Passionné de jazz, il joue de la trompette de poche (rebaptisée « trompinette-c’est une petite trompette ») au Tabou, club de Saint-Germain-des-Prés. Il est aussi directeur artistique chez Philips et chroniqueur dans Jazz Hot de décembre 1947 à juillet 1958, où il tient une « revue de la presse » explosive et extravagante. Henri Salvador disait de lui : « Il était un amoureux du jazz, ne vivait que pour le jazz, n’entendait, ne s’exprimait qu’en jazz ». 1951 et 1952 seront des années sombres pour Boris Vian. Il vient de quitter son épouse Michelle Léglise, dont il a eu deux enfants, Patrick en 1942 et Carole en 1948, et vit difficilement de traductions dans une chambre de bonne, au 8 boulevard de Clichy. Il n’a plus un sou mais le fisc s’acharne à lui soutirer des impôts anciens qu’il ne peut payer. Son esprit fécond l’amène cependant à collaborer au Collège de ‘Pataphysique (la science des solutions imaginaires), fondé en 1948. Il y retrouve Raymond Queneau et est nommé Équarrisseur de première classe en 1952, puis satrape en mai 1953. En 1954, il se remarie avec Ursula Kübler.

Le matin du 23 juin 1959, Boris Vian assiste à la première de J’irai cracher sur vos tombes, film inspiré de son roman, au cinéma Le Marbœuf. Il a déjà combattu les producteurs, sûrs de leur interprétation de son travail, et publiquement dénoncé le film, annonçant qu’il souhaitait faire enlever son nom du générique. Quelques minutes après le début du film, il s’effondre dans son siège et, avant d’arriver à l’hôpital, meurt d’une crise cardiaque. Le Collège de ‘Pataphysique annonce la mort apparente du « Transcendant Satrape ».

Chacun se souvient de « l’herbe rouge », de « l’arrache coeur », de « j’irai cracher sur vos tombes », de « l’écume des jours »; et ses célèbres chansons écrites pour Salvador, Gréco, Mouloudji, Reggiani…La plus fameuse est sans doute « le déserteur », longtemps interdite à cause du dernier couplet litigieux: « si vous me poursuivez, prévenez vos gendarmes que je possède une arme et que je sais tirer ». Couplet qui fut tardivement transformé par Vian à la demande de Mouloudji: « …Prévenez vos gendarmes que je n’aurai pas d’armes et qu’ils pourront tirer ».
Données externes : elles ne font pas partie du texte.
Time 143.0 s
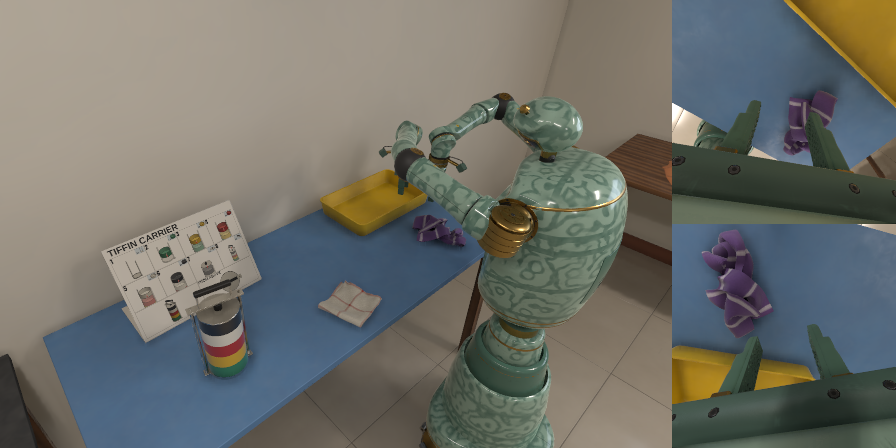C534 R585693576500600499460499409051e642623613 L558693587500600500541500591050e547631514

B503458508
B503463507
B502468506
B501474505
Bon, des « comme ça » on n’en fait plus, le moule est cassé. C’est bien simple, de Boris Vian, j’aime tout, sans modération, sans condition…En hiver 1970, alors que j’avais la chance de réveillonner en compagnie de Bernard Lavilliers (pas encore célèbre) il nous avait interprété « je voudrai pas crever » (je voudrai pas crever avant d’avoir connu les singes à culs nus dévoreurs de tropiques…)  un des poèmes de Vian. J’en garde un souvenir impérissable et ému. Voici, à droite, une photo de l’époque.

Allez, surtout n’hésitez pas à repasser, les « cénobites tranquilles » c’est un peu comme le bistro (avec ou sans T, c’est comme on veut) du coin, c’est ouvert tous les jours. Tiens, à propos de bistro, il faut que je vous parle de « La muse vin », c’est à Brest même et ça vaut le détour mais, la place me manque. Portez vous bien et à demain peut-être.

Post-scriptum: Message perso pour Salomé » happy birthday ».